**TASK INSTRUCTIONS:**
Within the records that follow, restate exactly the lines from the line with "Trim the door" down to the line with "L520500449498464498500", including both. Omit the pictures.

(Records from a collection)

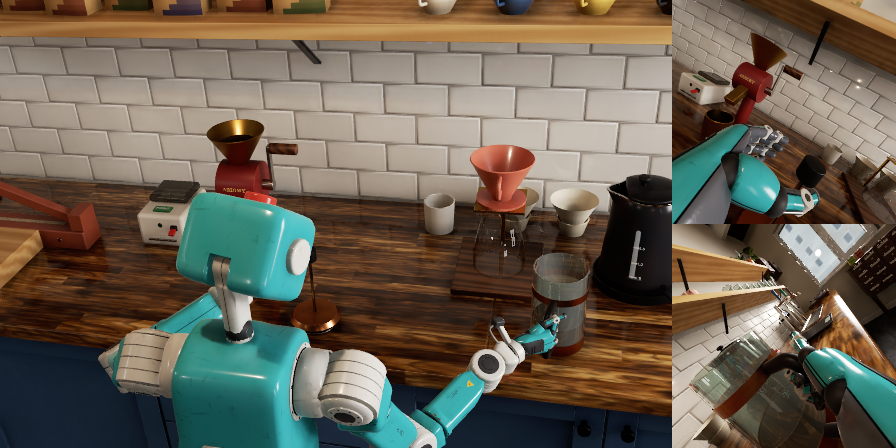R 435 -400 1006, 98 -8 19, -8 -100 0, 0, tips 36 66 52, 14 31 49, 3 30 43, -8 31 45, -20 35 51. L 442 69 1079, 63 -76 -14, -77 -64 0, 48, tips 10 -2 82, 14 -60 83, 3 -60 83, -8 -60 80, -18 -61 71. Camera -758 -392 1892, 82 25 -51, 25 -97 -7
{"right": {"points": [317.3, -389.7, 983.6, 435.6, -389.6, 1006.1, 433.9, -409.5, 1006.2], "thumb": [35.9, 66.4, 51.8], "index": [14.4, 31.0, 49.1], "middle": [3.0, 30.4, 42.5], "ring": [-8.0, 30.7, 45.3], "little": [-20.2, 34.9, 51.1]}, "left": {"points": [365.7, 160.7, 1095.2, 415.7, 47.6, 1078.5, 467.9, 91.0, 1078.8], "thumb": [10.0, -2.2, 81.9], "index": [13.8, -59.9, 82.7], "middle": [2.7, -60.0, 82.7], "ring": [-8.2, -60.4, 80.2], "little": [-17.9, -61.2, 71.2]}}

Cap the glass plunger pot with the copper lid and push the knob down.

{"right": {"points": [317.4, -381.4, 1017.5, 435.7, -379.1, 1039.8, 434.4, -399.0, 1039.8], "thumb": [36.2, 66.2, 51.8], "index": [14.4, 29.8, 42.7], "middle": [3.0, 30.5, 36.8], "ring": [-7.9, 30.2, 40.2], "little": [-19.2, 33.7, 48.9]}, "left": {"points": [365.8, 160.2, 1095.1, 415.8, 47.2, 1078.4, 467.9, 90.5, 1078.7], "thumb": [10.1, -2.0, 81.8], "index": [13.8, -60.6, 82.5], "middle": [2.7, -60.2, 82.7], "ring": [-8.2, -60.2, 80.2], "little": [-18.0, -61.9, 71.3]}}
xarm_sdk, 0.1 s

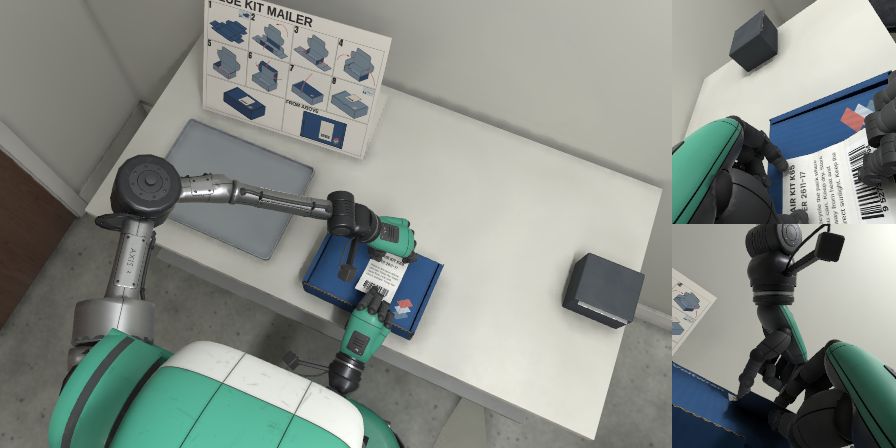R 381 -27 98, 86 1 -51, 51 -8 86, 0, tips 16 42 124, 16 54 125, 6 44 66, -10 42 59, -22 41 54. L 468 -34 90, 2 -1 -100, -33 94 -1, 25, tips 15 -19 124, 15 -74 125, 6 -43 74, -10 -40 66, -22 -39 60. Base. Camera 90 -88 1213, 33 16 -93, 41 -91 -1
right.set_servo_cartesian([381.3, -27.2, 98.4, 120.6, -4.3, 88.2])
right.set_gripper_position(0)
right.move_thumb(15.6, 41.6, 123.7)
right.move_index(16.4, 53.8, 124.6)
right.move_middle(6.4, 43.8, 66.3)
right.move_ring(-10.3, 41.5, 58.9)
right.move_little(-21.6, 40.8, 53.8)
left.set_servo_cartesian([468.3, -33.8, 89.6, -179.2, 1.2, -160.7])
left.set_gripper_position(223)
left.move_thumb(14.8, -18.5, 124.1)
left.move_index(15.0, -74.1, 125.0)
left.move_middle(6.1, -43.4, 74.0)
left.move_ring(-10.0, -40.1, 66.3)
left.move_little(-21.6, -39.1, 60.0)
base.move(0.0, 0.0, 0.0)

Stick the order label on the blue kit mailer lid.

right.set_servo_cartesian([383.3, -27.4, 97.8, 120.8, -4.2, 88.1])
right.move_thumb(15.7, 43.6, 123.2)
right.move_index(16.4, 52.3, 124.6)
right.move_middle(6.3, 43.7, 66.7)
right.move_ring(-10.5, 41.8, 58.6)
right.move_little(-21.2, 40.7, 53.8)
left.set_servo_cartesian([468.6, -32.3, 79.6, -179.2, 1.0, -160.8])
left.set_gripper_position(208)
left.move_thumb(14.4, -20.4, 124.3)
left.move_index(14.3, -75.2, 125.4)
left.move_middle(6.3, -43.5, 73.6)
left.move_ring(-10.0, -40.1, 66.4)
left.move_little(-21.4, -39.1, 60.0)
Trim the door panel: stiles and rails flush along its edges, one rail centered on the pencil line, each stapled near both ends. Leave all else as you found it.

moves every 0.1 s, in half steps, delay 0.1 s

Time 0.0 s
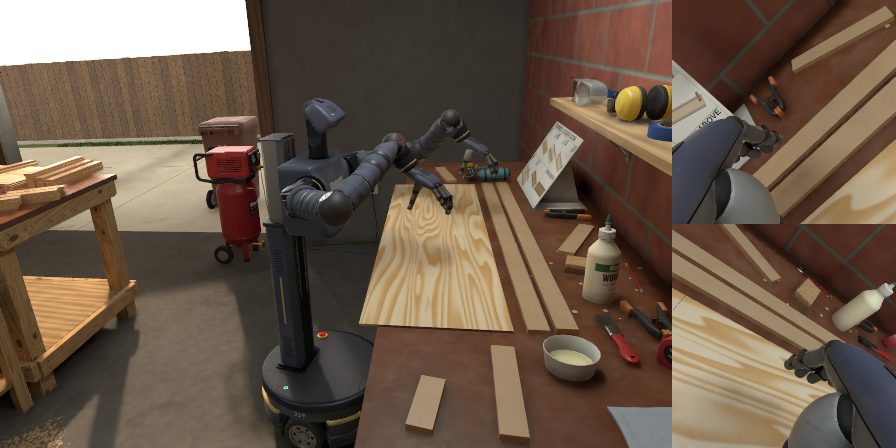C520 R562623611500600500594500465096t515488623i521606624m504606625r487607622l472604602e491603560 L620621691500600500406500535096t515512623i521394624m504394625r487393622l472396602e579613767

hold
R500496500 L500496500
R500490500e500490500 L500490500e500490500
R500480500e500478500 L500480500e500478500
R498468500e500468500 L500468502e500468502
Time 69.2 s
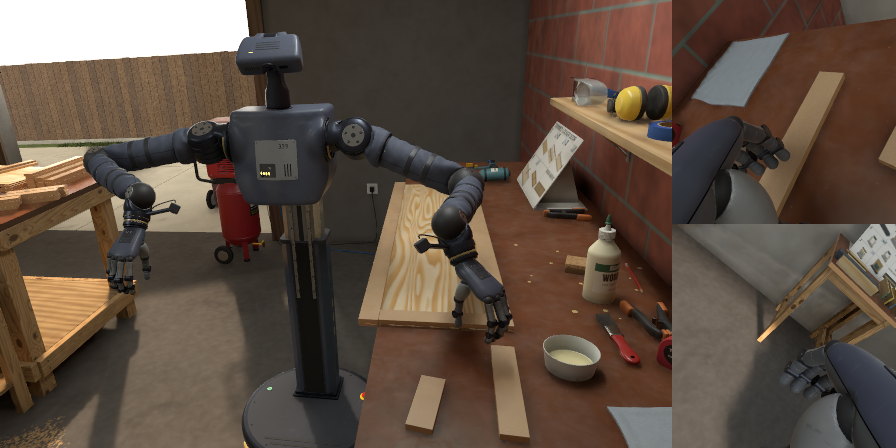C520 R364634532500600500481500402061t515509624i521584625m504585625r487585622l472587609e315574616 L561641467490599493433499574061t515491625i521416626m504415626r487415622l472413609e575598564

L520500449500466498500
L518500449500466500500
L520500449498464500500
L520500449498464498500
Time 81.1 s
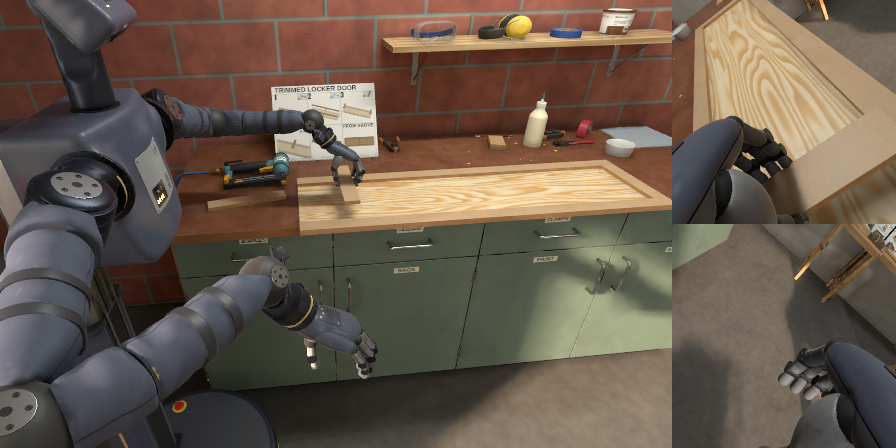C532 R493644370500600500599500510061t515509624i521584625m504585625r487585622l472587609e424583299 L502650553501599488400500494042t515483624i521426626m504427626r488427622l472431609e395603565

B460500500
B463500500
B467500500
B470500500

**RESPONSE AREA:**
Trim the door panel: stiles and rails flush along its edges, one rail centered on the pencil line, each stapled near both ends. Leave all else as you found it.

moves every 0.1 s, in half steps, delay 0.1 s

Time 0.0 s
C520 R562623611500600500594500465096t515488623i521606624m504606625r487607622l472604602e491603560 L620621691500600500406500535096t515512623i521394624m504394625r487393622l472396602e579613767

hold
R500496500 L500496500
R500490500e500490500 L500490500e500490500
R500480500e500478500 L500480500e500478500
R498468500e500468500 L500468502e500468502
Time 69.2 s
C520 R364634532500600500481500402061t515509624i521584625m504585625r487585622l472587609e315574616 L561641467490599493433499574061t515491625i521416626m504415626r487415622l472413609e575598564

L520500449500466498500
L518500449500466500500
L520500449498464500500
L520500449498464498500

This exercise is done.